Ahead of the Curve: “America Second”
President Trump in his inaugural address assured us that the guiding principle of the new administration would be “America First.”
“America will start winning again, winning like never before,” he promised. Many of us found his tone unsettling, but at least if someone’s going to be first, it may as well be us.
One critical area where the United States has been first for a long time has been the realm of science. From telephony to powered flight to television to nuclear energy to polio vaccination to space exploration to the “Green Revolution” to the internet, the US was either number one or extremely close to it. Our devotion to pushing the frontiers of knowledge paid handsome dividends both for our national security and our economic well-being.
But as of now, we’re no longer first. We’re second. Any way you look at it, China has passed us by. Two years ago, they passed us in the number of serious scientific papers published each year. That’s not too shocking, given that their population is so much larger. But this year China will surpass the United States in total spending on scientific research, despite the fact that our national wealth is more than triple theirs.

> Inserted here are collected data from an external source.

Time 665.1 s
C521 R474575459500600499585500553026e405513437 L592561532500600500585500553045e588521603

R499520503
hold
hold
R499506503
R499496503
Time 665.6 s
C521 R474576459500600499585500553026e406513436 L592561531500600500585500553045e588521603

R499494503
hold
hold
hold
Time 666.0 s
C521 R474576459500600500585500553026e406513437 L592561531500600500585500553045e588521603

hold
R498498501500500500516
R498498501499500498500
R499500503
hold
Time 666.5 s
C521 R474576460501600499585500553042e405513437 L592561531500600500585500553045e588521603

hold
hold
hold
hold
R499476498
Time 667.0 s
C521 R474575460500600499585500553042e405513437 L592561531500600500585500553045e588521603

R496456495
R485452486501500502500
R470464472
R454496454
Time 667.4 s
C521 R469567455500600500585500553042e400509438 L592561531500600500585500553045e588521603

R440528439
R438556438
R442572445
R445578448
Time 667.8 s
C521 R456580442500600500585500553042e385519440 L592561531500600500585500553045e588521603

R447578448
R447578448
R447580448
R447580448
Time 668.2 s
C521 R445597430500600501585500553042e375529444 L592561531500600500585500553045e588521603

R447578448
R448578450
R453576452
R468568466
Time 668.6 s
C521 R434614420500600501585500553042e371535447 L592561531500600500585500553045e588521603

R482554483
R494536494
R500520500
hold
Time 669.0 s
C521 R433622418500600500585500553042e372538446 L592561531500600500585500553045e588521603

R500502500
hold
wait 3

Who has the only solar-powered highway for recharging electric cars? China. Who has the world’s first and only quantum satellite? China. Who has the first human CRISPR trials? China. China has 202 of the 500 most powerful supercomputers on earth; the US has 143. China now has the world’s largest radio telescope, after we let Hawaiian religious fanatics derail our plans to build it. Eric Schmidt, the former Google executive who now chairs the Defense Innovation Board, predicts that China will surpass us in artificial intelligence (AI) capability by 2025. That will create an extraordinary threat to our security, given that most military experts believe the future belongs to the force with the best algorithms.
Meanwhile, the White House has let the job of science advisor remain unfilled for over a year. Appointing an advisor isn’t a magic bullet to fix the problem, but leaving the position vacant exemplifies the disdain for science that fumbled away our lead in the first place.
Does it matter who’s number one in science, beyond feel-good flag-waving? In many ways it does, even beyond the impacts on our economy and our security. The leader in a given technology sets a tone for the rest of the world. The freewheeling internet, for example, might not have looked the same had it come from China rather than from the US. In fact, China has been methodically censoring the internet from day one, to bolster what President Xi Jinping calls “social stability.” (Translation: “I get to stay in power.”) China’s rapid AI advance is being used, in part, to replace human censors with more reliable AI censors.
Much of China’s computing power is being used to support its surveillance state. The combination of facial recognition, a mandatory universal DNA database, and “predictive policing” has already reached jaw-dropping levels in the western province of Xinjiang. Now they’re developing a “social credit score” for every individual in the country, based in part on evaluations from one’s neighbors—and forget about living a normal life if your score drops too low. Facial recognition is even being used to prevent people from taking too much toilet paper.
A Beijing sperm bank seeks donations only from men with a “good political mindset” and “a love for socialism and the motherland,” who must also be “supportive of the leadership of the Party” and loyal to its work. Primate researchers are being lured from the US to China (where, by the way, scientists produced the first monkey clone last year) because they don’t have the same stringent animal ethics rules. Ethical concerns have also slowed experimentation with CRISPR gene editing in the US, but not in China, where it’s full steam ahead. Are you worried about the unconsidered side effects of unleashing gene-edited organisms into the environment? In the US, we make at least a modicum of effort to look before we leap, and we have a cautious citizenry that pressures business to act responsibly. In China all bets are off, and eager beaver gene experimenters do whatever they want. Citizens won’t complain for fear of damaging their social credit score. In the US, we take antibiotic resistance seriously, and are genuinely trying to limit antibiotic use to retard the development of bulletproof germs by natural selection. In China, by contrast, they’re taking one of the most powerful antibiotics, colistin, that we reserve for use as a last resort when nothing else works, and dumping it on their agricultural fields by the thousands of tons.
Don’t think, though, that Trump’s America has no strategy for dealing with this. Here’s the plan: instead of spending more money on science, we’re spending more money on religion. Since last year’s catastrophic Trinity Lutheran case, churches have been beating down the treasury doors to suck out more and more taxpayer dollars to prop themselves up. Direct federal grants for the repair of churches are already here, and it seems certain that the Supreme Court will overturn state laws like the Virginia Statute for Religious Freedom that prevent state funds from being used for this purpose. Government is now providing medical care for retired clergy and paying for religious art inside churches. Betsy DeVos is busily trying to divert billions of dollars from public schools to religious schools, in the face of evidence that shows they produce students with much weaker math skills. Who needs math and science when you’ve bribed God to be on your side?
We can’t stop the Chinese from spending on science, and we can’t stop its totalitarian government from doing bad things with what they learn. We can, though, make an effort to climb back to the top of the heap ourselves. For all the United States’ many faults, the net result of our century-plus of scientific leadership has been overwhelmingly positive. For now, since we can’t fairly say “America first” anymore, I have a great idea for a replacement slogan: “Make America Smart Again.”